Before the bottles can be automatically removed from a crate, the crate must be inspected. To do this, Sanot-MVS mounted an Impact T20 smart camera from PPT in a housing with two lateral fluorescent lamps at a vision stage before each automatic unpacking station. With a standard 16-mm lens, the 640 × 480-pixel resolution of the camera captures images of the crates as they pass under the inspection station at 60 frames/s.

To check for presence or absence of bottles, Sanot-MVS engineers programmed the T20 smart camera using PPT Vision’s Inspection Builder software. “Because each T20 features an on-board PowerPC and Ethernet interface,” says Christenson, “it is possible to program machine-vision functions on a PC and download the program for execution.” And because many plant production managers want to remotely monitor images taken by the cameras, the subsampling function within Inspection Builder allows images to be resampled and transmitted over the Ethernet for remote system monitoring. “When multiple cameras are being used in multiple productions lines,” says Christenson, “this is a very important feature.”

After images are captured by the T20 camera, a morphological erosion and dilation operation is performed on each image to reduce the amount of specular reflection seen as noise (or white pixels) within each image. After this process, a blob count is performed to check for the presence or absence of bottles. “By defining the green areas as blobs,” says Christenson, “and then using a blob filter, the smart camera computes whether a bottle is present or absent from the crate. At the same time, if the blob counter detects a blob that is too large, then a possible contaminant may have been introduced into the crate.”

After building the machine-vision inspection software, Sanot-MVS understood that its customer would require an easy-to-use screen for its operators. The company used Control Panel Manager (CPM) software, also from PPT, to customize the user interface. “CPM is a human-machine interface that system developers can use as a GUI builder,” says Christenson. “As such, it can be implemented much faster than Microsoft Visual Basic or C++ interfaces, saving both time and money.”

Crates checked for the correct number of bottles and lack of any foreign objects then pass to the automatic unpacking station. Should a crate not be filled properly or possess contaminants, the T20 smart camera triggers a PLC from Rockwell Automation/Allen-Bradley (Milwaukee, WI, USA; www.ab.com) that, in turn, controls a reject mechanism that directs the crate to another conveyor where it can be manually inspected and properly filled.

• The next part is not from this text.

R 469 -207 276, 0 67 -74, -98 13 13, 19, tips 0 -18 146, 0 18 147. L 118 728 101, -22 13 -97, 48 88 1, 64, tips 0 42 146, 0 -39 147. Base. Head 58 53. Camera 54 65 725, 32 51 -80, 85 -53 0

To automate the inspection stations at Empresas Polar’s Caracas facility, Sanot-MVS interfaced all nine cameras using Ethernet to a fiberoptic switch. “This switch interfaces to both multiple PLCs on the production line and to a host PC that monitors all nine cameras in real time as crates pass under each of the inspection stations. “Better still,” says Christenson, “should any reprogramming of the cameras be required, this can be done remotely by addressing each of the camera’s IP addresses and downloading new machine-vision algorithms over Ethernet.”